After the bloody launch of Gaza’s Great Return March—16 Palestinians killed and more than 1,500 injured—the question almost hangs in the air: What now? Will the protesters pack up their tents and retreat to the meager shelter of their homes? Or will they persist in their plans to demonstrate along the border with Israel until May 15, the anniversary of the Nakba (when the families of many Gazans were forced from their homeland to make way for the creation of Israel)?
The masses (estimated at around 60,000 on March 30) are no longer there; Fridays are traditionally the Palestinian day of protest, as they struggle to earn a living during the week. But if the families and individuals who remain in the protest tents to “hold the line” are at all representative, the Great Return March is far from over.
“Israel's policy of destroying our identity is summed up in a statement from [David] Ben-Gurion [the first prime minister of Israel]: ‘The old will die and the young will forget.’ But we are here to say that the old may have died, but the young are not forgetting," said Mohammed Madi, a lawyer occupying one of the tents.
East of the Al-Shujeya neighborhood, the protesters—although much smaller in numbers than the launch days—have gathered between the fenced border and the first row of houses recently rebuilt after they were destroyed during Israel’s 2014 war on Gaza. Visitors to the “alley,” about 500 meters (a third of a mile) in depth, find a mix of contradictions and irony. Marketers working from carts loaded with nuts and candies and vans with fruits and juice shout to passersby to sell their refreshments. And in their midst, an ambulance and nurses try to save the life of a young man shot by Israeli snipers. (Thanks to Allah, he lived.) Not too far away was a mass of protesters, raising the Palestinian flag and shouting for freedom and the right to return [to their homeland]. Life and laughter mixed with pain and tears.
It was day 2 of the Great Return March and entire families marched a few hundred meters from the fence. In a row of tents, each was labeled with the name of a town from historic Palestine [now Israel].
One of the tents was decorated with Palestinian and Algerian flags; at the entrance, pots with Arabic simmered over a fire.
Madi, 47, explained: "I am a dual citizen, with both a Palestinian and Algerian passport. I raised the Algerian flag as a symbol of liberty because it is the country of a million martyrs [in the fight to end French colonization]. But I chose to stay in my original homeland and fight for it because Palestine needs true human rights defenders. It is a matter of truth that all oppressed peoples shall be liberated one day."
Along with his wife and three children, Madi set up his family’s tent two days before the demonstration started. During the demonstration, he opens his tent to visitors, encouraging them to continue protesting. For Madi, the success of the March of Return will not be measured in terms of injuries or whether the international community actually tries to force Israel to allow Palestinians to return (after 70 years, few Palestinians have any illusion about that). Rather, he says, the march is intended to keep the flame of resistance alive among youths who have grown up knowing nothing but blockade and occupation. No wonder Madi, whose family originally lived in Bait Jerja (now Israel), even brought his 6-year-old daughter to the protest.

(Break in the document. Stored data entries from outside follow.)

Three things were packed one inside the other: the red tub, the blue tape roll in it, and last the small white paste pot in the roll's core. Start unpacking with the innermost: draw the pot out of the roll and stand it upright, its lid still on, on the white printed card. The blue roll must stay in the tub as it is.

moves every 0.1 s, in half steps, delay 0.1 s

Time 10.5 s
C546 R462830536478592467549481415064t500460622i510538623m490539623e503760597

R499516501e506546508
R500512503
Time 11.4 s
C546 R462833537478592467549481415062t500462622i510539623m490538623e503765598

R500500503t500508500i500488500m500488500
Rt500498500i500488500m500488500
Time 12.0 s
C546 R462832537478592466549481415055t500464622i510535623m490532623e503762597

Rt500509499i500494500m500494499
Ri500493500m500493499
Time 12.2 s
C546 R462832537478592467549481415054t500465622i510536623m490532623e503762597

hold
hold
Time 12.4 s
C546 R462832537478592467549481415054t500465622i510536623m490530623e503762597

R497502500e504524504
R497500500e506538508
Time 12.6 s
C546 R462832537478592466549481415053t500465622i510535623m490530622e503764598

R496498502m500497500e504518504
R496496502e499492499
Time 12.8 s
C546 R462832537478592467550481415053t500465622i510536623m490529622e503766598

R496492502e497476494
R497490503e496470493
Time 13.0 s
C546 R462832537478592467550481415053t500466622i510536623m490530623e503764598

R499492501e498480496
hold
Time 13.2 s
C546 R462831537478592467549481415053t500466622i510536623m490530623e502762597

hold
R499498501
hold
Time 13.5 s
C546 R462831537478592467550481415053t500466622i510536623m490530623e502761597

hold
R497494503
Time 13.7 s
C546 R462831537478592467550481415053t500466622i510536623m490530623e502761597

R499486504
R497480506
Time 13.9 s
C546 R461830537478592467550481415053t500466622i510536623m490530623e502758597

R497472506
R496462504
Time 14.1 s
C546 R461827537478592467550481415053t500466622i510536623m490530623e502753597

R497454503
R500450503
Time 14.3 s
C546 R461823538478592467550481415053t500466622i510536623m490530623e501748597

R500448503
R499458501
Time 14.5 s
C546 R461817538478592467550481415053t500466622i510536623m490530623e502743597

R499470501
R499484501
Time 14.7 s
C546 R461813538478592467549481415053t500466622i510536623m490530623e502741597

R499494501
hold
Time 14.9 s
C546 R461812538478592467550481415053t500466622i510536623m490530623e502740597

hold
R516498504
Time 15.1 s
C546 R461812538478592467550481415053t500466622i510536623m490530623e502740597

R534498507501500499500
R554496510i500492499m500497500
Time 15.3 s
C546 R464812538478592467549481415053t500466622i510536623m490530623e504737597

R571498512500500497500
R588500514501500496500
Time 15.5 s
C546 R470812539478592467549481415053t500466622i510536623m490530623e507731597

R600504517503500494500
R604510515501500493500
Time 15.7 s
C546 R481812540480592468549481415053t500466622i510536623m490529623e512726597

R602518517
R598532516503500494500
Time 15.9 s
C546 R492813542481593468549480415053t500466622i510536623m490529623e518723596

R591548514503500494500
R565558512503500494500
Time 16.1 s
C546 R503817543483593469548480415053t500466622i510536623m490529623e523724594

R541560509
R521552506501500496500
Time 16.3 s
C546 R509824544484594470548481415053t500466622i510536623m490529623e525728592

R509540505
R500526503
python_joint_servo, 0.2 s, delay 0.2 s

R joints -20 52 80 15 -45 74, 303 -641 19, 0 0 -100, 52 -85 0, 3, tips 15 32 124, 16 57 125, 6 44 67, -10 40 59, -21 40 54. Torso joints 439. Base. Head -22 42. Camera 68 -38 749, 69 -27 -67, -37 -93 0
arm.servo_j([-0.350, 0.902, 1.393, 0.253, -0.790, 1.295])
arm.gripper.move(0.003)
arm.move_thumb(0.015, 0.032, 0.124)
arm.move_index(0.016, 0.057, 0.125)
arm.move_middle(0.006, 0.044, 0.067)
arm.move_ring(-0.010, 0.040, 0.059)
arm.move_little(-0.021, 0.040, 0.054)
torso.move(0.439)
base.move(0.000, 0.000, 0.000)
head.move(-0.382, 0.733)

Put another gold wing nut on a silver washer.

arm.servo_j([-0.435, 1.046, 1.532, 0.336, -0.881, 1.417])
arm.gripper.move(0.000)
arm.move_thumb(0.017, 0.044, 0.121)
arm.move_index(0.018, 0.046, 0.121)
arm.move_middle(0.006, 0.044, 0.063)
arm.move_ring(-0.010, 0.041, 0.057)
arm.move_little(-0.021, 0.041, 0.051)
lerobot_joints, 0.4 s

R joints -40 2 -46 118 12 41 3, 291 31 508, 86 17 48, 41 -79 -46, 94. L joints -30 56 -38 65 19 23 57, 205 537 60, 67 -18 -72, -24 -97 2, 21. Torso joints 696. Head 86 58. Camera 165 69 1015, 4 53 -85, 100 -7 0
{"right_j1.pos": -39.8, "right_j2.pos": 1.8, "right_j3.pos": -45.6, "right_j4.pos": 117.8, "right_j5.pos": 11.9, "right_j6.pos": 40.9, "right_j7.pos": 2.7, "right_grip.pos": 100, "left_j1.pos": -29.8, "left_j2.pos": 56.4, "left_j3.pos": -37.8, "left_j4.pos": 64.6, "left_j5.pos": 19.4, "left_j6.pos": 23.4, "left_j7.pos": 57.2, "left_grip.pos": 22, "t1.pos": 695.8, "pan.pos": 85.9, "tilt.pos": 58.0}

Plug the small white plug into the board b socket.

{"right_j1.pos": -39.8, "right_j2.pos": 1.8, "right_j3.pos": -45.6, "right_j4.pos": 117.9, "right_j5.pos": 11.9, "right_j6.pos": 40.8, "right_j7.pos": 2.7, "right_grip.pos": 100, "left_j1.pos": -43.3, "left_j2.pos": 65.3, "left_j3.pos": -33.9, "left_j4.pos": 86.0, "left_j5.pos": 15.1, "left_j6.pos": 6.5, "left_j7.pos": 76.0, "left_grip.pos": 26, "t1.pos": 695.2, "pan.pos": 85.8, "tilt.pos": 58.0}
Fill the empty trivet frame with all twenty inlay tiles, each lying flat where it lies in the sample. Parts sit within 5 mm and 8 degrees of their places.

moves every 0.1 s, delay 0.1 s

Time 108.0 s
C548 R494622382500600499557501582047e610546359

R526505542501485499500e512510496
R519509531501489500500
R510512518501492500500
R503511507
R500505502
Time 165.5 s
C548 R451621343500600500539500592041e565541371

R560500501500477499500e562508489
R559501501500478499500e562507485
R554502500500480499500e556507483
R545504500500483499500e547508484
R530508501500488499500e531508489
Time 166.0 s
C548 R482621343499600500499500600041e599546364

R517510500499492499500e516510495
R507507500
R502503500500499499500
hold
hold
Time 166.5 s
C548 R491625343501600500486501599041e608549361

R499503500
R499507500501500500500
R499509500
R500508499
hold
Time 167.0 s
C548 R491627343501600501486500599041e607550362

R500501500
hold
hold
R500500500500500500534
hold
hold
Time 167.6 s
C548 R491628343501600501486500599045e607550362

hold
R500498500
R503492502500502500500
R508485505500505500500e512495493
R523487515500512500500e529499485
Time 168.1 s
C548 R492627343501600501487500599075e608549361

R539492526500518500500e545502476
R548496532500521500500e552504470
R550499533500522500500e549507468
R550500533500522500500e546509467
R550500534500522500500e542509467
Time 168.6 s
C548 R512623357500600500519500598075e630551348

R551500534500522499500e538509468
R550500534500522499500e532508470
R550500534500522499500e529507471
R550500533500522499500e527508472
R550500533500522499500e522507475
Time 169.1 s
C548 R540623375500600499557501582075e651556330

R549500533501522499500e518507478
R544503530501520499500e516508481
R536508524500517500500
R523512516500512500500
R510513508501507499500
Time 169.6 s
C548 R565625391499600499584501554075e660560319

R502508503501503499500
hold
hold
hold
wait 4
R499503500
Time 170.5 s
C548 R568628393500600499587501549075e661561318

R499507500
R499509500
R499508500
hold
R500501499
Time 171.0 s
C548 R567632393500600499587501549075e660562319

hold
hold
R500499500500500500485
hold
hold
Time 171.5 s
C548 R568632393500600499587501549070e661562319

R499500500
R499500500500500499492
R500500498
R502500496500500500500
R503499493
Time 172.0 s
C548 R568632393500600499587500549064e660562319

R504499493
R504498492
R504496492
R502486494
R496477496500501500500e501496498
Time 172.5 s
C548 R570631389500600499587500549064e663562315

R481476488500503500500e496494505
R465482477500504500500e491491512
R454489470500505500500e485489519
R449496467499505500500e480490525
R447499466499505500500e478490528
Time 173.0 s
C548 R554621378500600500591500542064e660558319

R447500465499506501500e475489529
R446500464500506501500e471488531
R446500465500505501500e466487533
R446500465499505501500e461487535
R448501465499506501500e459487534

“Anyone looking into the faces of the masses here will see that even our young ones will never forget their homeland,” said Madi, who has been imprisoned by Israel four times, for a cumulative two years. He plans to stay at the demonstration every day until May 15.
Yusra (who didn’t want her last name used, for fear Israel would stop her from traveling) is 50 years old and originally from Bait Dras, near Ashdod [now Israel]. She echoed Madi: "My parents used to tell me every day about our home in Bait Dras. We had around 50 farms there, all planted with fruit," she sighed with nostalgia. "Some people think we have forgotten our land. We have not and will not. I am participating in this march, and I will keep participating until the last day. I feel more connected to the land the closer I get to the border fence."
Yusra came to the protest with her 13-year-old son to remind him of his right to return.
"Mom wrote a book about her original town, in which she described everything that was there. The more I read it, the more I get attached to the land and the more I am determined to demonstrate here," he said. His two older brothers were among those closest to the border fence.
Although the Israeli forces are using all means possible to disperse the protestors—from teargas bombs to live ammunition to drones—none of those interviewed said they will stay home. In fact, many, like Yusra, are there with their children.
"I came with my family on my own; no one forced me to," said Amna AbdelAl, 9. When her brother asked if she was afraid, she immediately replied she was not.
"I came here because I want to protect our land," she said defiantly.